Create a Highly Motivated Team? Here's What You Can Learn From the Olympics
Since the Olympics started last week in Rio de Janeiro the motivation of the athletes is highly inspiring. The comparison of the displayed motivation of the athletes with the average motivation in corporate organizations is quite painful.
Just imagine yourself an Olympic team with the same levels of engagement as the global workforce. This means an Olympic team in which 87% of the athletes are disengaged with the sports they are playing. Probably not a very good combination, right? So, let's turn it around and let's see what we can learn from the athletes who are currently setting world records and performing at the top of their game in pursuit of an Olympic gold medal.
1. The power of purpose
For Olympic athletes, it's all about the gold medal. For employees, it's often unclear. Dean Tucker's book Using the Power of Purpose cites some pretty startling research (thanks Ari!). Of the employees surveyed:
- 37 percent clearly knew the company's goals;
- 20 percent were enthusiastic about those goals;
- 20 percent saw how they could support those goals;
- 25 percent felt enabled to work towards them;
- 20 percent fully trusted the company they worked for.
To emphasize the problem, Tucker translated these statistics to a football team. From the 11 players:
We're no experts, but we surely won't put any money on the possibilities of winning an Olympic gold medal with the team above. The question remains, what can we learn from the Olympic athletes when it comes to purpose?
1. Create your team's gold medal
The one thing that drives all athletes to perform at their best is the idea of becoming an Olympic champion. This goal is so important to them that they go through four years of hard work and endless training sessions. All they care about is having their ultimate shot at Olympic gold.
Translating this to your workplace means creating your own 'gold medal'. Gather your team and envision the ultimate goal. The goal that makes your harts beat faster and your adrenaline levels rush. Keep crafting the goal until everyone feels like you have defined the team's ultimate 'gold medal'.
2. Track progress
Once you know where you are heading, it's important to track your progress along the way. Athletes meticulously track their progress to ensure they're on the right path. It keeps them motivated. It gives them the opportunity to experiment and see what works and what doesn't. It gives them satisfaction and confidence when they know they are moving forward.
In business, tracking a team's progress is just as essential. Nobody will care about the purpose if you don't know if your actions get you closer to gold. If you do, motivation will rise every time you find yourself closer to your goal.
3. Celebrate successes (and failures)
Every success further strengthens team motivation. Celebrate it. And celebrate your mistakes as well. It's fine to be disappointed at first but try to keep focused on what you learn from the mistakes and see them as yet another way not to reach your goal.
Not only makes a clear purpose your team more motivated and successful, it also makes tedious tasks a lot more bearable. Think of athletes and their extremely challenging training sessions. They're not all fun, but they're just another stepping stone to success.
2. Focus on your talents
This one is an easy one. Olympic athletes have focused their entire life on their strongest talents. Make sure you and your team do too. Don't focus on what's in your job profile, but rather focus on what you do best. Everyday.

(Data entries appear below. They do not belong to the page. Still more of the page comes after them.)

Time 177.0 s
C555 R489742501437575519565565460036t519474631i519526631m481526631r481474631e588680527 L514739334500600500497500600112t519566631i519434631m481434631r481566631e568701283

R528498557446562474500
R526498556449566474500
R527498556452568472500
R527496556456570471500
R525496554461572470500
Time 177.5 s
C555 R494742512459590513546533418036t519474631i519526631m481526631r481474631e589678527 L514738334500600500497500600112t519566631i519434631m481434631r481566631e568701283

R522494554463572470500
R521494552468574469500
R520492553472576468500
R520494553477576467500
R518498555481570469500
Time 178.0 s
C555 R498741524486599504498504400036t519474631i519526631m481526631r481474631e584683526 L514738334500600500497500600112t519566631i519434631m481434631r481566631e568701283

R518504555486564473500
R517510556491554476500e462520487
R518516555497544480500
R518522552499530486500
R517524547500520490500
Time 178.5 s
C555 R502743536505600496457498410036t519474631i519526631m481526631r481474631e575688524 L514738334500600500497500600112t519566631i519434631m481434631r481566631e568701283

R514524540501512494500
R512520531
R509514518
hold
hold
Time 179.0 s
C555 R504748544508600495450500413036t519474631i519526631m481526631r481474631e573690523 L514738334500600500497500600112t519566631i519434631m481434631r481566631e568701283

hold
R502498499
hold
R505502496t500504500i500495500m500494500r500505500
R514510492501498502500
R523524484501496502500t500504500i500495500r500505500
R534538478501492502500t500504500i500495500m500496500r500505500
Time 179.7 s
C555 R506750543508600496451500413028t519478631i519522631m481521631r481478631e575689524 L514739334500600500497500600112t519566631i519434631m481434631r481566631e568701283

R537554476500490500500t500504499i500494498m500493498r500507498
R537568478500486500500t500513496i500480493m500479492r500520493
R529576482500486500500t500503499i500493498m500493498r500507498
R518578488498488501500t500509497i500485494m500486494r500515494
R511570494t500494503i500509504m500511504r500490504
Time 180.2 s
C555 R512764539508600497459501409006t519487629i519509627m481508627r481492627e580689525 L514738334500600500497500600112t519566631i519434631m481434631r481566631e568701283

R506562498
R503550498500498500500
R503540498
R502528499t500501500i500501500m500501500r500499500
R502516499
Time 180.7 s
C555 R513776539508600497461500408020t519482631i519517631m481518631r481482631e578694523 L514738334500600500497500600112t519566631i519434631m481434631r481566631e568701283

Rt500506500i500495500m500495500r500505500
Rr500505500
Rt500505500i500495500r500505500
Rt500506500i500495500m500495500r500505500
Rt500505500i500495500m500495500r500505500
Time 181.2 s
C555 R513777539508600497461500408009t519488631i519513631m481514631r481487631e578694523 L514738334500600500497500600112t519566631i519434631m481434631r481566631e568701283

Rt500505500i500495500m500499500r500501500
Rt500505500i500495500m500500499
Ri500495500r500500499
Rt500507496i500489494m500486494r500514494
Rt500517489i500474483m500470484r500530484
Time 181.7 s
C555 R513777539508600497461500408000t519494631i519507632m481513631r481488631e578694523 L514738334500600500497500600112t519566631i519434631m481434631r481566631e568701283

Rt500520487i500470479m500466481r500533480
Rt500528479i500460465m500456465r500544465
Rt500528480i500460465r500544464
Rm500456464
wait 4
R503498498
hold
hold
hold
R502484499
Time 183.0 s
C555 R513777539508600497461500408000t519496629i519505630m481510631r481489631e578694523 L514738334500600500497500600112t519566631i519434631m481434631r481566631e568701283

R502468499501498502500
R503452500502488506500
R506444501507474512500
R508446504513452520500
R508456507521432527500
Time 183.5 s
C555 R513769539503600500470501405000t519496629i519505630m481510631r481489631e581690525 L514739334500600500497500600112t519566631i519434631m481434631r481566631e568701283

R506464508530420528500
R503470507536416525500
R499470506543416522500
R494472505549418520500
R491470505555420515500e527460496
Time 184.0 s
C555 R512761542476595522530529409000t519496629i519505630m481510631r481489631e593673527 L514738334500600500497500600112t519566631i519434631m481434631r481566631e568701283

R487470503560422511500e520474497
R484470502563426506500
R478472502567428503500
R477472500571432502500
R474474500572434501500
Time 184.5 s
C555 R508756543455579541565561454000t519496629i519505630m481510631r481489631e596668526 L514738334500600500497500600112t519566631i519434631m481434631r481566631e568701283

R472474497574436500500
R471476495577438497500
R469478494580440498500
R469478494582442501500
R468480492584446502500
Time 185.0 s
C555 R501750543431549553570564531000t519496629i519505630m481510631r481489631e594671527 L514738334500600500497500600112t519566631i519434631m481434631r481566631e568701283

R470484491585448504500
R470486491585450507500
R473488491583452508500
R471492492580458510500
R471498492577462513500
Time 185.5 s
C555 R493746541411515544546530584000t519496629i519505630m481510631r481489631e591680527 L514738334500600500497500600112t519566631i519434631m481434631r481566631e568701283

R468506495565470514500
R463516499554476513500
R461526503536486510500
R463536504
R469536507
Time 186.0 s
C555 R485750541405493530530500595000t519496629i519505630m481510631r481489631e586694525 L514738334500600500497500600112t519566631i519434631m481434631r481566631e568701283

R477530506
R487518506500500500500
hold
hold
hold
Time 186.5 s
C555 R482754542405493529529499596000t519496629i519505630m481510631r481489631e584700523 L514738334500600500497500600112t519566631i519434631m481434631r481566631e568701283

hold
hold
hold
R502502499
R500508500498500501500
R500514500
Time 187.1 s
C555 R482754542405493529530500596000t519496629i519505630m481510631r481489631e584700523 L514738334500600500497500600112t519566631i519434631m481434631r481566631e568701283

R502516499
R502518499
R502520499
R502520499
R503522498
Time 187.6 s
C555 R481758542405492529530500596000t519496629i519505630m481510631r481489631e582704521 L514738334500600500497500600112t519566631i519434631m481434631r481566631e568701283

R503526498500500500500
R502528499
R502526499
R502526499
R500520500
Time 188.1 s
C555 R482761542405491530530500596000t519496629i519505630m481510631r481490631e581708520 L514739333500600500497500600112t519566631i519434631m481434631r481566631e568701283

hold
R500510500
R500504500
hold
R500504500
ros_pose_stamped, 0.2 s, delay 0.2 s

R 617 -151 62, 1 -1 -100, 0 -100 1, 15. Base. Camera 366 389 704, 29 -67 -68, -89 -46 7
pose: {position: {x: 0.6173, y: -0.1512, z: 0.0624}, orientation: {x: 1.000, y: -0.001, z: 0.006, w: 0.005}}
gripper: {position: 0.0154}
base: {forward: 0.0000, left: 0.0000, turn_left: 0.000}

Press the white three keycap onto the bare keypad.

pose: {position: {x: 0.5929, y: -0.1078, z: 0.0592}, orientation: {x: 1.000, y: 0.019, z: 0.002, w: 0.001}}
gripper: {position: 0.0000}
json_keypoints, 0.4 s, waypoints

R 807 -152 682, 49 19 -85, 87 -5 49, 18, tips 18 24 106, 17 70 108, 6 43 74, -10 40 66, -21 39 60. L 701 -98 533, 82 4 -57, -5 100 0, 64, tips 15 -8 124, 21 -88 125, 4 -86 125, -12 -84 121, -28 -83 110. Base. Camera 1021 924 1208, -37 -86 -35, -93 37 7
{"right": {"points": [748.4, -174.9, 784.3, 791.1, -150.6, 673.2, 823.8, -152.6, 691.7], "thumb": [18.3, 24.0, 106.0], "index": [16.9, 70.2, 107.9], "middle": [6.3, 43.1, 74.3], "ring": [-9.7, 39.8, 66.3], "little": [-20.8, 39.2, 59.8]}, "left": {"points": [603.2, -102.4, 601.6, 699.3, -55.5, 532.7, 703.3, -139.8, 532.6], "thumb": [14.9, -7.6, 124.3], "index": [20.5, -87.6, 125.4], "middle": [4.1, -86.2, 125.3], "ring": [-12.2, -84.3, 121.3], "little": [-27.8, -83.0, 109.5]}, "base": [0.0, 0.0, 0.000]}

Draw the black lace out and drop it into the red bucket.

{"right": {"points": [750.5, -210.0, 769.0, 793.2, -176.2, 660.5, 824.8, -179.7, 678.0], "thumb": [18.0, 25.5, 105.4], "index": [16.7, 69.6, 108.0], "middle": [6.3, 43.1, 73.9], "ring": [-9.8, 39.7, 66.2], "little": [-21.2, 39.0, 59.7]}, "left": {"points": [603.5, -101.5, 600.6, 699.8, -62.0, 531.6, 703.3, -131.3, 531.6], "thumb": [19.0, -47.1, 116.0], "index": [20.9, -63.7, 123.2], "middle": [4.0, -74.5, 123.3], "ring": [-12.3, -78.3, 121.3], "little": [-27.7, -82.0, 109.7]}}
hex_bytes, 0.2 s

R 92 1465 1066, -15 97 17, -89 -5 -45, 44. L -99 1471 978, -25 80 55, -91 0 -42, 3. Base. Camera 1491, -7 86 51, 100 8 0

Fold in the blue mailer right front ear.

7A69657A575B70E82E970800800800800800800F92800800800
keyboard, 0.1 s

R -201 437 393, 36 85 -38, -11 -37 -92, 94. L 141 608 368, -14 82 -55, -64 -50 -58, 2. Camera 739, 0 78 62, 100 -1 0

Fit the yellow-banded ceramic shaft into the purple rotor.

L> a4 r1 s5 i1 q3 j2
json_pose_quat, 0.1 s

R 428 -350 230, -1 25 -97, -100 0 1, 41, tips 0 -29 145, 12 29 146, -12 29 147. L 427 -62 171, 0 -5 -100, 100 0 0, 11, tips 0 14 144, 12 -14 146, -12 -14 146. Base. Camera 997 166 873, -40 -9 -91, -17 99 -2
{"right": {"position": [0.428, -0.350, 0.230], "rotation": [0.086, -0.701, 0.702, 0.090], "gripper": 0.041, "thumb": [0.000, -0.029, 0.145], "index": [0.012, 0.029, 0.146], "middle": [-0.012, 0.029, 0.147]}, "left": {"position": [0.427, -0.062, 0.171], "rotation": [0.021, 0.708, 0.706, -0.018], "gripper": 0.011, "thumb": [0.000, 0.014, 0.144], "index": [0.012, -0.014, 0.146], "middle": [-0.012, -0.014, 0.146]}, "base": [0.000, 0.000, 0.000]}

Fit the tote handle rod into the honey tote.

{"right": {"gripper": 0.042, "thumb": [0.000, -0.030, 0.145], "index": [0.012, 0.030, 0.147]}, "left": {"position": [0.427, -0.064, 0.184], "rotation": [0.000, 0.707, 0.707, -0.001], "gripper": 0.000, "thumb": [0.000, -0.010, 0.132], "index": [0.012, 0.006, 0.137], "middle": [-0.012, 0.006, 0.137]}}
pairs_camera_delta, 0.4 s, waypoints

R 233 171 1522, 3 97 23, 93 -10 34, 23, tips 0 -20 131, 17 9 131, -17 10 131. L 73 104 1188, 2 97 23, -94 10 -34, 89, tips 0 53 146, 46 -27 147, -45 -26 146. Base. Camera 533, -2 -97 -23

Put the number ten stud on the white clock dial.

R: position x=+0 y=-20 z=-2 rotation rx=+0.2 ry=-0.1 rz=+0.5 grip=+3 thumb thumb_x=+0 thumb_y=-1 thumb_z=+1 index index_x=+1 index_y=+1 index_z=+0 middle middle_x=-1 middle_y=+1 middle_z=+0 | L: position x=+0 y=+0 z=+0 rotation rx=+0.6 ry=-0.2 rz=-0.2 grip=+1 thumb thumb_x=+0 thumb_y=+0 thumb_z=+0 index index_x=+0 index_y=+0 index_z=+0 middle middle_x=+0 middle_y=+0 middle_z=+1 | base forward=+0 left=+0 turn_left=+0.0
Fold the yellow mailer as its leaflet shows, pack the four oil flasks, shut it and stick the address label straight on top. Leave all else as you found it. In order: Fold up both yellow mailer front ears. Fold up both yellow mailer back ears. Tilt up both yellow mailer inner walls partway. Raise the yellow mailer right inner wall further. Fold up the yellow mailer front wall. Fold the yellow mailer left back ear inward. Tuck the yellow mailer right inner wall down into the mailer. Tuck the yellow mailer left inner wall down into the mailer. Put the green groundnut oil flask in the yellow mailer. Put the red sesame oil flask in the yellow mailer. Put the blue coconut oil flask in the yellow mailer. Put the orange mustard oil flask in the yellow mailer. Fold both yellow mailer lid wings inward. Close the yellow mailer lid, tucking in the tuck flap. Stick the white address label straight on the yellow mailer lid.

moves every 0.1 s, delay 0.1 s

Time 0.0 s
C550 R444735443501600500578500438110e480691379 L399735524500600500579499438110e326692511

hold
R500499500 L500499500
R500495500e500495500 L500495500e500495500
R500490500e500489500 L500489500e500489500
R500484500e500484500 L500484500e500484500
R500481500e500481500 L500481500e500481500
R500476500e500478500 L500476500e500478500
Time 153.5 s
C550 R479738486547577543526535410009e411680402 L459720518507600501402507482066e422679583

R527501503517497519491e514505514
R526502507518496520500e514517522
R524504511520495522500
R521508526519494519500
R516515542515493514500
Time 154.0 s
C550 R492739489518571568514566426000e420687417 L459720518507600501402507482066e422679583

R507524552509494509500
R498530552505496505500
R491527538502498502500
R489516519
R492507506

A practical way to do this:
- Gather your team
- Make an overview of all the tasks at hand
- Distribute the tasks by letting each team member pick the tasks that fit his or her talents best
3. Work when you work best
Athletes don't train when they are scheduled to train. They train when they train most effective. If that means training in the middle of the night on a mountain, then that's what they do. They don't waste energy by training on arbitrary hours of the day if these hours are ineffective.
Learn from this. Find out when you work best and don't sit in the office just because you are scheduled to do so. If you foresee any problems with your employer, ask them to allow you to conduct an experiment. You ask permission to work for one week whenever you want, you just have to make sure you finish your work. If you want to work at night, work at night. If you want to start late and end late, do just that. After a week, evaluate and extent or stop the experiment. Slowly but surely you can find your own Olympic schedule.
4. Experiment
Olympic athletes are continuously experimenting and adjusting their training schedule. Instead of a fixed long-term plan, they focus on experimenting and making small adjustment along the way. Or as Mike Tyson once said: "Everyone has a plan until they get punched in the face."
In business, do the same. Whether you call it the Lean Startup approach, DevOps or Agile Scrum, business are increasingly starting to realize that the world is too complex to plan too much ahead. Make mistakes fast, learn from them, and adjust your way of working.